Yeah, but there's a lot going on in there, yes. We'll get to it. Okay, so what is the case? We will just...

quickly remind you. So the case is called Vidal versus Elster, colloquially known as the Trump too small case, which references a memorable exchange between then presidential candidates Donald Trump and Marco Rubio. Anyway, after all of that, an entrepreneur named Steve Elster made some Trump too small t-shirts and tried to register the phrase Trump too small as a trademark with the US Patent and Trademark Office.

The PTA refused to register the mark on the ground that there is a provision of federal law that actually forbids the registration of a trademark that identifies any living person without that person's consent. Obviously, Donald Trump did not consent to the Trump too small trademark. But Elster argued that preventing him from registering that trademark actually violated the free speech clause of the First Amendment. And the court, in an opinion authored by Justice Thomas, concluded that the Lanham Act's name clause does not violate

violate the First Amendment. And notably, the court and Justice Thomas relied on a quote unquote history and tradition approach to trademark regulation in the United States. So it's basically Bruin, but make it trademarks, right? Same idea. Again, I would love to tell you exactly what the breakdown of the justices was in this opinion, but honestly, I'm so confused. So I'm just going to read it out loud to you.

Thomas Jay announced the judgment of the court and delivered the opinion of the court except as to part three. Alito and Gorsuch joined that opinion in full. Roberts and Kavanaugh joined all but part three and Barrett joined parts one, two A and two B.

That is an LSAT logic puzzle. Like, what?

I don't know what the holding of this case is. So Mr. Elster loses. That we know. That we know. And it's a little hard to do the math on like what parts of the reasoning of the opinion are law and which ones are just kind of essays, musings. There is a decent amount of consensus, but there's also a lot of disagreement that's methodological, right? So Justice Sotomayor writes a concurrence. She agrees this mark should not be able to be registered, but it does read much more like a dissent.

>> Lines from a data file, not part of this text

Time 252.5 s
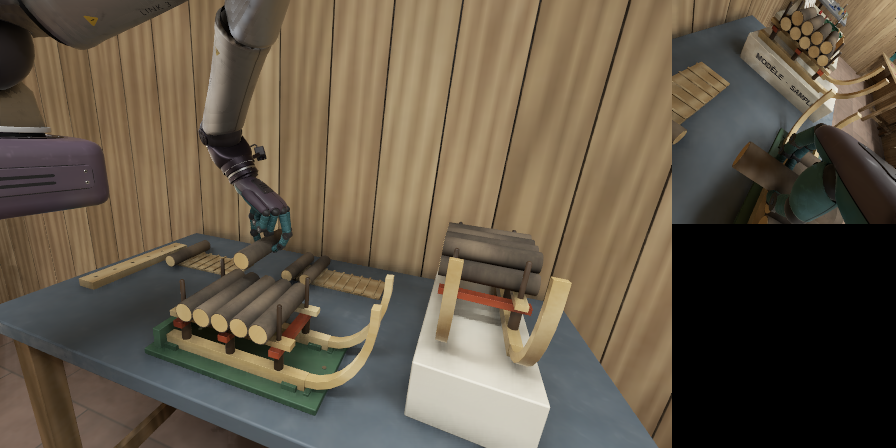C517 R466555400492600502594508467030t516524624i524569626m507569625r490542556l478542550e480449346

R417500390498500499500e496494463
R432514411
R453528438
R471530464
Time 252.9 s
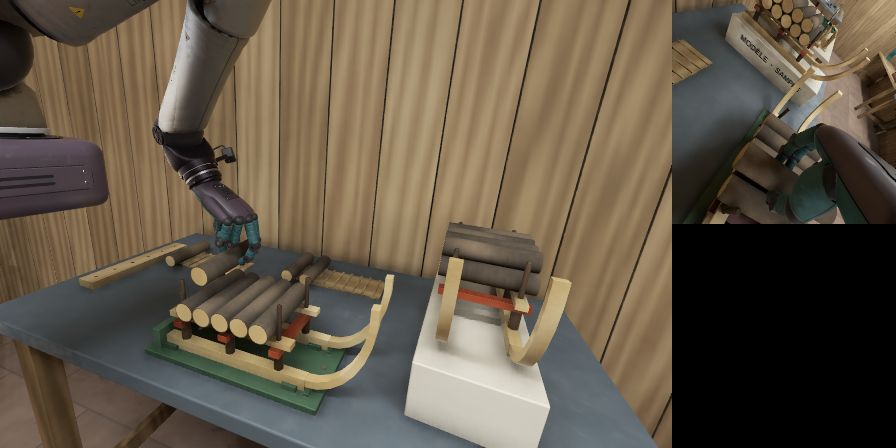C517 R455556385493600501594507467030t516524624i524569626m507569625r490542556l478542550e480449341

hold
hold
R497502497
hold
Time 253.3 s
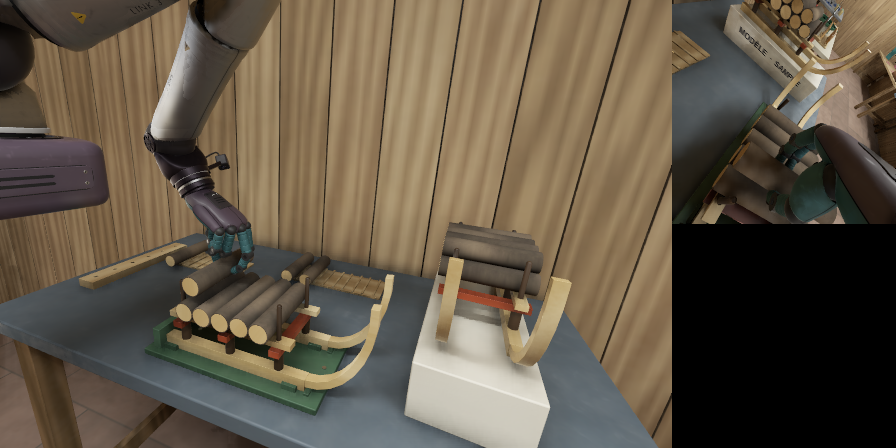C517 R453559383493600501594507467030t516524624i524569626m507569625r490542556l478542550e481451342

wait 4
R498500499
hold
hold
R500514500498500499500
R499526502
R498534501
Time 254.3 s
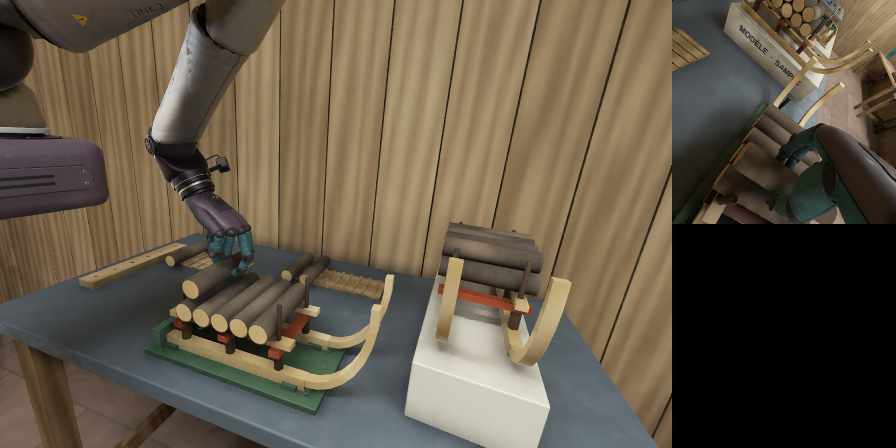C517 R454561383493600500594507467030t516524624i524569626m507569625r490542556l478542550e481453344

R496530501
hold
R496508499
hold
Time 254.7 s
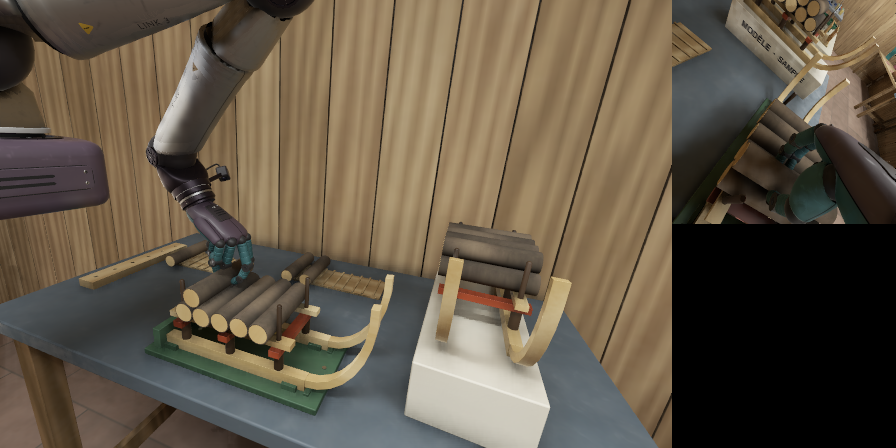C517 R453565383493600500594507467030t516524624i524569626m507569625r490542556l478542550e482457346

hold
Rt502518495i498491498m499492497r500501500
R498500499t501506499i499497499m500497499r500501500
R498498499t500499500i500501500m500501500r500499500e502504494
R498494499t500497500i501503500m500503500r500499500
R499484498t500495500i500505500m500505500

And she is really concerned about the fact that the court is using this history and tradition method that it used to a degree in Dobbs and really used in Bruin, the gun case from the same term as Dobbs, in a First Amendment case, which it has never done before. And to my mind, a turn to history and tradition in the First Amendment context is actually very scary. So if you think about

pre New York Times versus Sullivan, right? Which is an important constitutional case that protects the press from spurious defamation suits, makes it hard to sue the press for mistakes that they make in Biffy. Who does not like New York Times versus Sullivan? Thomas. I feel like I remember. Oh, yeah. Oh, yeah. It's Thomas. And Gorsuch is on board now, too. So you at least have two who have said explicitly they would like to see that opinion overruled. But it's not even just Sullivan. I

laws were very inconsistent, some of them with contemporary notions of the First Amendment. So you had the Alien and Sedition Acts, which literally criminalized criticizing your opponents, like it criminalized political speech. And that's if we're looking to sort of see what has been tolerated historically under the First Amendment. I just think that's a very scary moment to be in, given sort of the rest of the political landscape. And

it's like Marco Rubio. It's like this little quirky case. And yet I think it has the seeds of very, very, very ominous notes about how First Amendment claims might be adjudicated going forward. So I'm curious, Ellie, any thoughts on am I being paranoid about the possibility of the exportation of this Bruin history and tradition analysis to

First Amendment law, every other body of law, I guess like what could possibly go wrong? Yeah, no. Originalism and this new history and tradition valence, I like to analogize it to the one ring of Sauron, right? It cannot be used for good. And anybody who wields it is corrupted by it.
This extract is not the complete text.